Едва отворила француженка дверь, как отворилась и соседняя, все-таки там жили Выгодские, и благообразный хозяин, отворяя почтовый ящик, церемонно раскланялся с француженкой. Тут в глубине, в полуосвещенной прихожей, возникла фигура одноглазого бандита с лицом как нож, черная повязка точно у Кутузова либо у Нельсона; почему-то был он то ли в алой феске, то ли в красной тюбетейке. Девочка вскрикнула и помчалась вниз по лестнице. Француженка кричала ей вслед:

— Qu’es-ce que te prend, ma petite?! Подожди меня! Я не могу нестись за тобой по ступенькам как помешанная!

Любимый пьющий чучеломедведь в витрине на Невском напомнил ей о шубах в коридорном шкафу; когда он опрокинул в пасть свой традиционный стакан с томатным соком, ей показалось, что он пьет кровь.

Навстречу шел милиционер. Она так и вцепилась в руку француженки.

— Qu’as-tu? Что с тобой?

— Скажите, — спросила она, — если бы вы узнали, что мои дедушка с бабушкой участвуют с ворами в торговле краденым, сообщили бы вы об этом в милицию?
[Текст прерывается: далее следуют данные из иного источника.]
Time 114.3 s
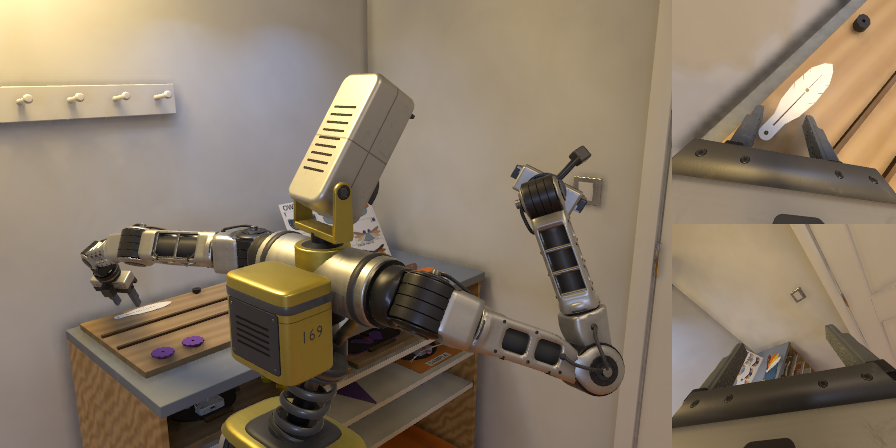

— Quelle idee! — воскликнула француженка. — Твои дедушка с бабушкой — честные благородные люди, никакого отношения не имеющие ни к краденому, ни к ворам!

Тут пришла ей на ум бирюзовая булавочка, да ведь она сама теперь воровка, причастная к шайке, мысль о милиции растаяла в морозном воздухе.

Вечером дедушка, устав от обхода больных, операционного дня, слушетелей, редактирования статей и диссертаций на дому, садился за любимый рояль, черный Blüthner. «Я несостоявшийся музыкант», — говаривал он. Сын многодетной вдовы, он пошел по медицинской части, это было более хлебное и надежное дело, считала мать. В детстве вычертил он на узкой полосе ватмана рояльную клавиатуру, купил самоучитель, ноты он слышал, слух абсолютный позволял, и, когда через год состоялась его встреча с роялем, он уже умел играть. В Сибири он однажды дирижировал «Евгением Онегиным», подменяя заболевшего дирижера. Услышав его игру, один раз бывший у них в гостях Святослав Рихтер сказал деду: «Вы прекрасный камерный исполнитель». Дед гордился этим комплиментом, говорил, что Рихтер на светские пустые похвалы не горазд.

— Дедушка, у тебя есть ноты оперы «Кармен»?

— Есть, — отвечал, подивившись, дедушка, и из стопки клавиров достал Бизе. — Что тебе сыграть?

— Таверну Лиллас Пастья, — отвечала она, и чуть дрогнул ее голосок, — где встречаются контрабандисты. Или притон в горах. Где Ремендадо и Данкайро.